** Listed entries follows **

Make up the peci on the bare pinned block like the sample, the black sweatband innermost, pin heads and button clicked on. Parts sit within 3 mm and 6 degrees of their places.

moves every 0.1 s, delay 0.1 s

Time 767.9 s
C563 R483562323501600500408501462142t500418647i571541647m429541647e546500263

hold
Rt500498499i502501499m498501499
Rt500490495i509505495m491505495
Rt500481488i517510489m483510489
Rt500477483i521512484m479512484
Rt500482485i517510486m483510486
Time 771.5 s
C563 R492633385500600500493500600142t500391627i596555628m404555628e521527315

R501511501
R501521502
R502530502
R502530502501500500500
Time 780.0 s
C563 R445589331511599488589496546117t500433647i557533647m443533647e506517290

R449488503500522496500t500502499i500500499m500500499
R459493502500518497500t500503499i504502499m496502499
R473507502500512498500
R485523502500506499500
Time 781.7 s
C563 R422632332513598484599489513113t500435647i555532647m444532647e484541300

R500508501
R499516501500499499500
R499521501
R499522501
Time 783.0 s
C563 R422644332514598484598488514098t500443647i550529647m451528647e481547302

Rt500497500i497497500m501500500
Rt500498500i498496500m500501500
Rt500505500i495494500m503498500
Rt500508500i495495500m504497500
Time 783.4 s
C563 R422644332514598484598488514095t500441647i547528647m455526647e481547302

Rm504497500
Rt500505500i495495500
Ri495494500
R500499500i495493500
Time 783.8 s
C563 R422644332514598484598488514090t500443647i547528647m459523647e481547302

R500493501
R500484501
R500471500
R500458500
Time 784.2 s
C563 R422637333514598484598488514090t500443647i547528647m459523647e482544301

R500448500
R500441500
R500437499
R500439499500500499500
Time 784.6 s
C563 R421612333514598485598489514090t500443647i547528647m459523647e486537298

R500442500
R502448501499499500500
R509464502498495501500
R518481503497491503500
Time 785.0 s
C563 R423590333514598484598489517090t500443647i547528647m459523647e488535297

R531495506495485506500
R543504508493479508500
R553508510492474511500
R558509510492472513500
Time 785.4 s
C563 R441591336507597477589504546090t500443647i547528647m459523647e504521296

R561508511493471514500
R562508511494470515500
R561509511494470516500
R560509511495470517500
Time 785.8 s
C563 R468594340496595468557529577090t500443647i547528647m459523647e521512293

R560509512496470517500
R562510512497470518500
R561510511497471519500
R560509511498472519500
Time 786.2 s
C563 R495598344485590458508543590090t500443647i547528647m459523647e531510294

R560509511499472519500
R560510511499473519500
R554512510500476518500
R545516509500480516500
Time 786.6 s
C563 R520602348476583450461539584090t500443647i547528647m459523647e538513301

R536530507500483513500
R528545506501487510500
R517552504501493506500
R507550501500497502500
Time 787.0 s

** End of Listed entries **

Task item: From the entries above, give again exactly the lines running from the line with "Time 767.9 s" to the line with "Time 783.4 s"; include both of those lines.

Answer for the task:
Time 767.9 s
C563 R483562323501600500408501462142t500418647i571541647m429541647e546500263

hold
Rt500498499i502501499m498501499
Rt500490495i509505495m491505495
Rt500481488i517510489m483510489
Rt500477483i521512484m479512484
Rt500482485i517510486m483510486
Time 771.5 s
C563 R492633385500600500493500600142t500391627i596555628m404555628e521527315

R501511501
R501521502
R502530502
R502530502501500500500
Time 780.0 s
C563 R445589331511599488589496546117t500433647i557533647m443533647e506517290

R449488503500522496500t500502499i500500499m500500499
R459493502500518497500t500503499i504502499m496502499
R473507502500512498500
R485523502500506499500
Time 781.7 s
C563 R422632332513598484599489513113t500435647i555532647m444532647e484541300

R500508501
R499516501500499499500
R499521501
R499522501
Time 783.0 s
C563 R422644332514598484598488514098t500443647i550529647m451528647e481547302

Rt500497500i497497500m501500500
Rt500498500i498496500m500501500
Rt500505500i495494500m503498500
Rt500508500i495495500m504497500
Time 783.4 s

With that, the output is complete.